During and shortly after my undergraduate education, I tried a few different career paths that didn’t work out. Eventually, I felt like GIS could be a way to continue using my environmental degree while pursuing a renewed interest in tech. This was very much true- with some caveats. To be successful in GIS, you should be able to code and have some knowledge in statistics. During my graduate education, I took as many computer science and programming-centric courses I could- and I still felt like there was much, much more to learn. But, it was enough to get me through the door.
I am creating four non-distinct, overlapping areas that I think anyone interested in GIS, spatial data science, and engineering should study- because that is what I did. They are:
Computer Science
Computer science is a broad field, and can be used in a large number of disciplines. It is the study of computers and computational systems. It has many components, but my own experience tells me that its concepts in data structures and algorithms are most fundamental and important. Knowledge of computer science can be extremely beneficial for working with data efficiently.
Software Engineering
Software engineering is the systematic design, development, testing, and maintenance of software. It is not to be forgotten that software engineering also encompasses project management and quality assurance. It goes well beyond ad hoc scripting- but if you can learn to code, you can learn to be a software engineer. It just takes dedication, like anything else. Knowledge of software engineering can help bring geospatial data and information solutions to your company, the government, and the masses.
Data Engineering
Data engineering is just a niche within software engineering, focused on data collection and processing. Data engineers build data pipelines- that is, software that helps move data from one place to another. Data pipelines should be built in a reproducible, versioned, automated, scalable, and robust way- minimizing the potential for data loss or data duplication; systems do fail and bugs are inevitably introduced in the software development process, so engineers attempt to mitigate this as much as possible. Usually, data engineers work to consolidate data from a wide variety of sources into a single, standardized data warehouse. The data that is collected is made available to data analysts and scientists for use in creating models, visualizations, dashbaords, and reports. Data engineering is my discipline at the time of writing this post.

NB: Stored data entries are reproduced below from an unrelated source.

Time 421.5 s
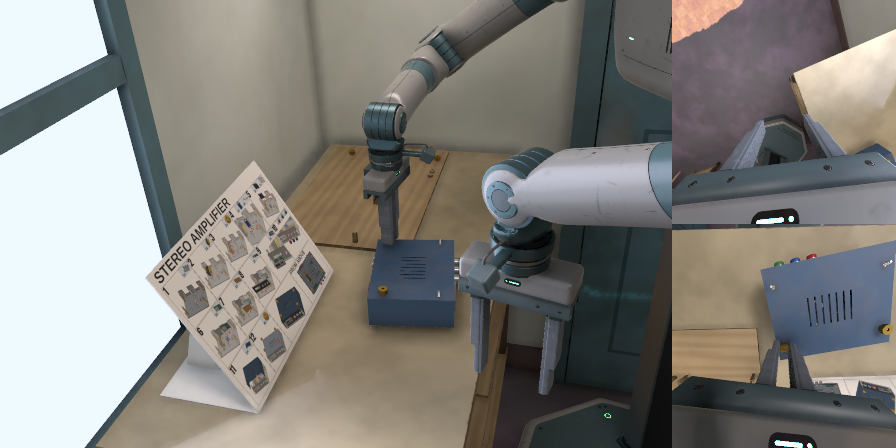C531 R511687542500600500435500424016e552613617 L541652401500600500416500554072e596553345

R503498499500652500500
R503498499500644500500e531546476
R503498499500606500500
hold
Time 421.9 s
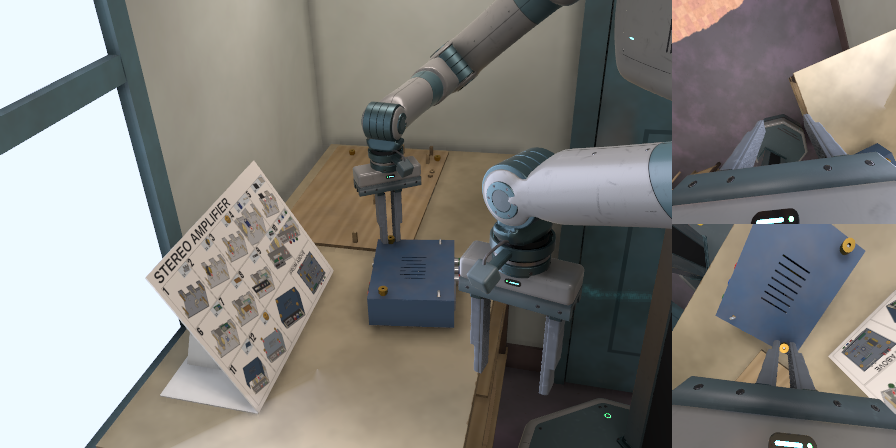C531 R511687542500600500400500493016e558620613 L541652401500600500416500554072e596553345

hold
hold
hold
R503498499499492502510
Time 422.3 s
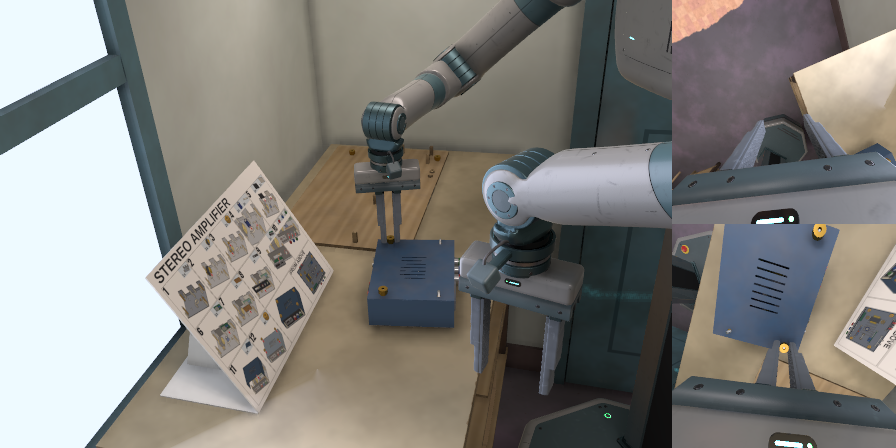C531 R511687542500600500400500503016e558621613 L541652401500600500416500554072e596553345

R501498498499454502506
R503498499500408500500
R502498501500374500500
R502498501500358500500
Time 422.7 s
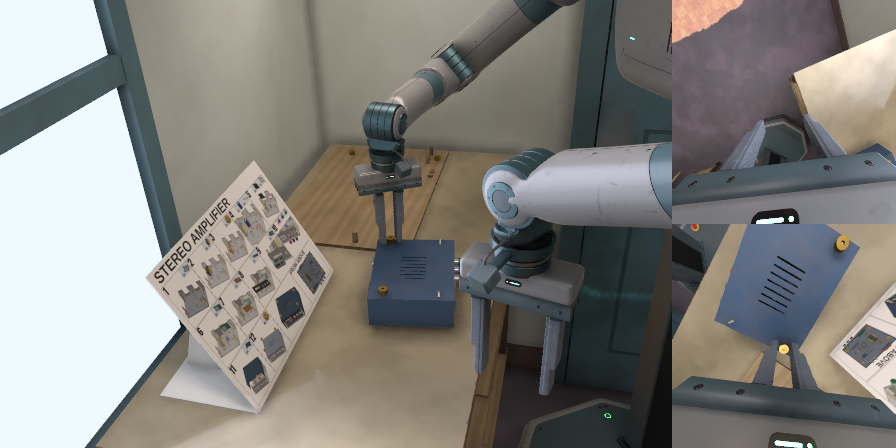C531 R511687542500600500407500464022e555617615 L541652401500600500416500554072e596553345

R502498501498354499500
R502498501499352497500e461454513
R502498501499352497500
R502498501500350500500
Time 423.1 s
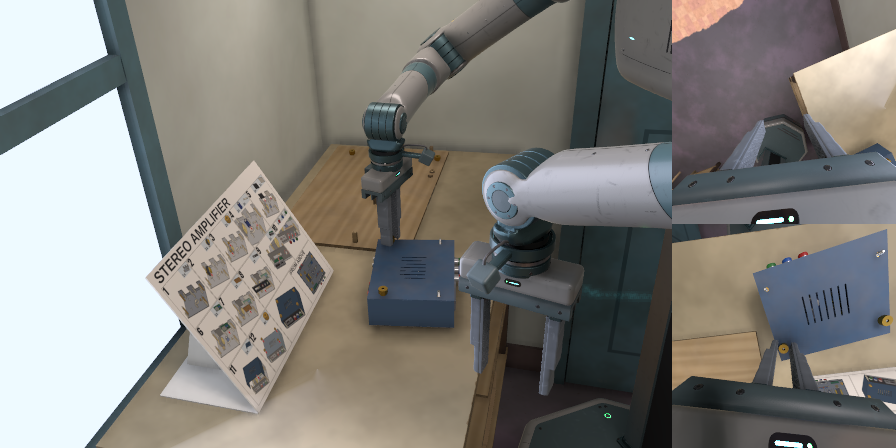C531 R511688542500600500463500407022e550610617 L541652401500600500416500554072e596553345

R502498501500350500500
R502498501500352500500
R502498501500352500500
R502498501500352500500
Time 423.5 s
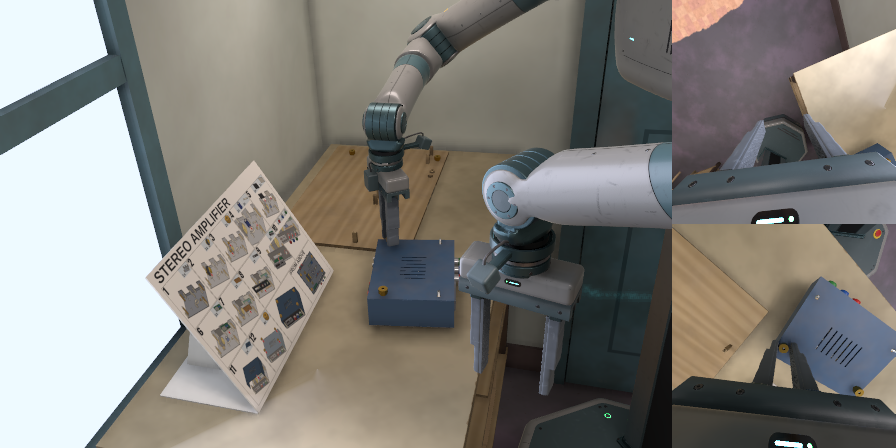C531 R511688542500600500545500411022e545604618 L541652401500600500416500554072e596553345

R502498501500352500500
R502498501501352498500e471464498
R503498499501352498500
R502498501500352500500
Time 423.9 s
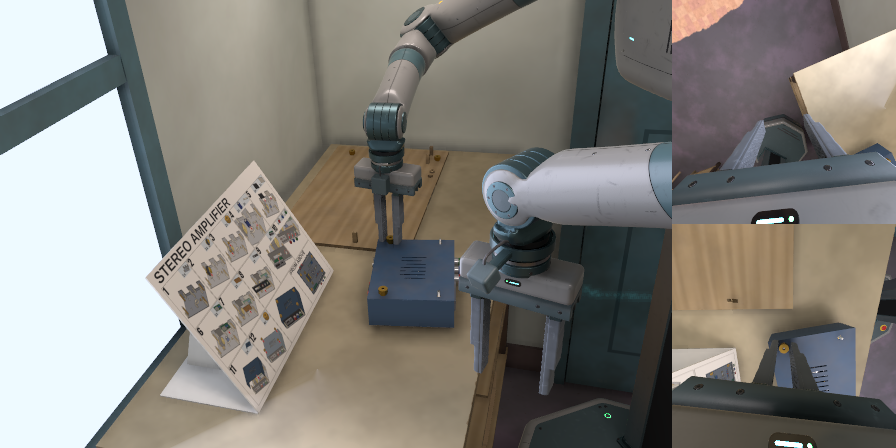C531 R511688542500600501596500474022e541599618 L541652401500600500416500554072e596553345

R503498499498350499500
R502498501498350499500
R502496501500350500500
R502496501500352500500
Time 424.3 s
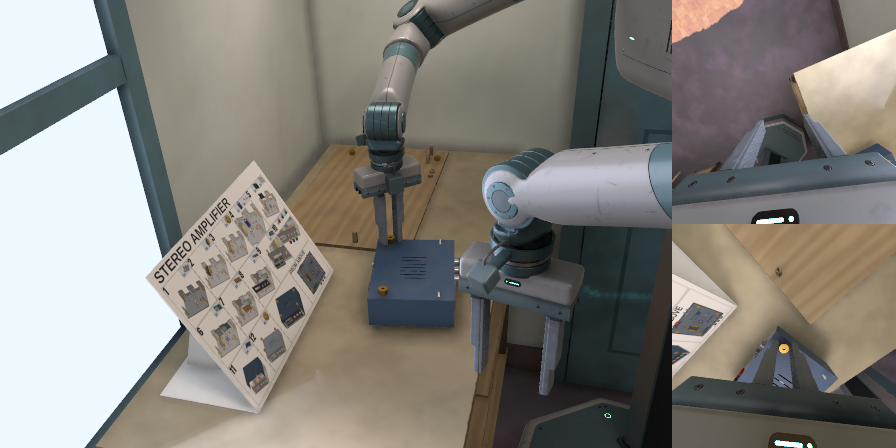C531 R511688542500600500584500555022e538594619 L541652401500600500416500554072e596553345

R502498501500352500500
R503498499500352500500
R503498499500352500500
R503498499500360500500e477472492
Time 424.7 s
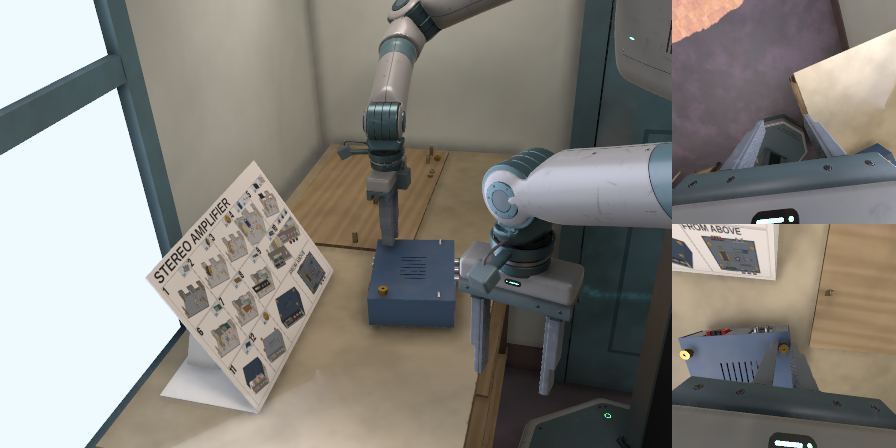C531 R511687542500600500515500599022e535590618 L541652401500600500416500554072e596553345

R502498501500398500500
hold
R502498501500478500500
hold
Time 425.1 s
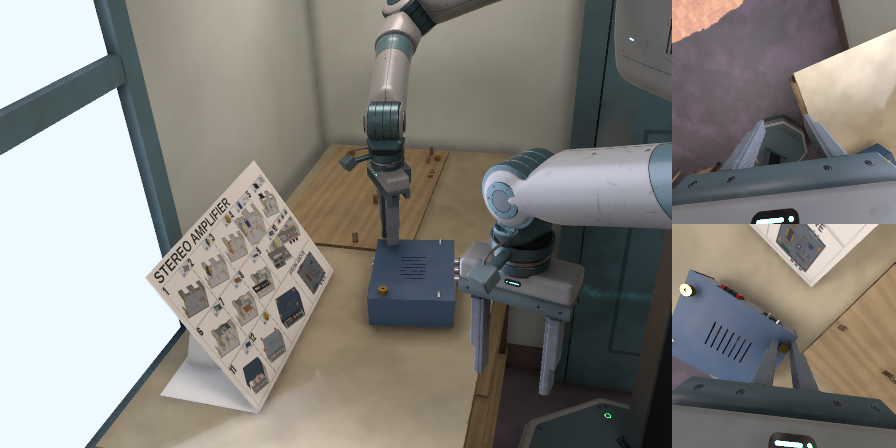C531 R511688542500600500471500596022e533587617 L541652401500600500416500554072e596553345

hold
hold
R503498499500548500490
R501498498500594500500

Spatial Data Science, GIS, and GIScience
Data science is a multidisciplinary field that combines statistics, artificial intelligence and machine learning, computer science, and industry or scientific knowledge to gain insights from data and predict future outcomes. There can be some overlaps with data engineering when it comes to data collection and munging, but data science specializes in the creation of models to make predictions based on historical data. Often times, the models data scientists create are used as integral parts of software offerings. Other times, the findings are purely academic or ad hoc in nature.
Spatial data science is all of this, but focuses on data with a geographic component, which is an added layer of complexity. Spatial data science is very similar to geographic information science (GIS or GIScience), which is the basis for (and is also semantically similar to) geographic information systems (also GIS). While geographic information systems are the tools primarily concerned with the management, visualization and analysis of geographic data, geographic information science is the theory underpinning geographic information systems. Spatial data science, meanwhile, is more practical in nature than geographic information science by attempting to answer real world questions and often places an emphasis on predictive analyses.
TLDR: you can perform spatial data science using geographic information systems, but you cannot perform spatial data science without knowledge of geographic information science.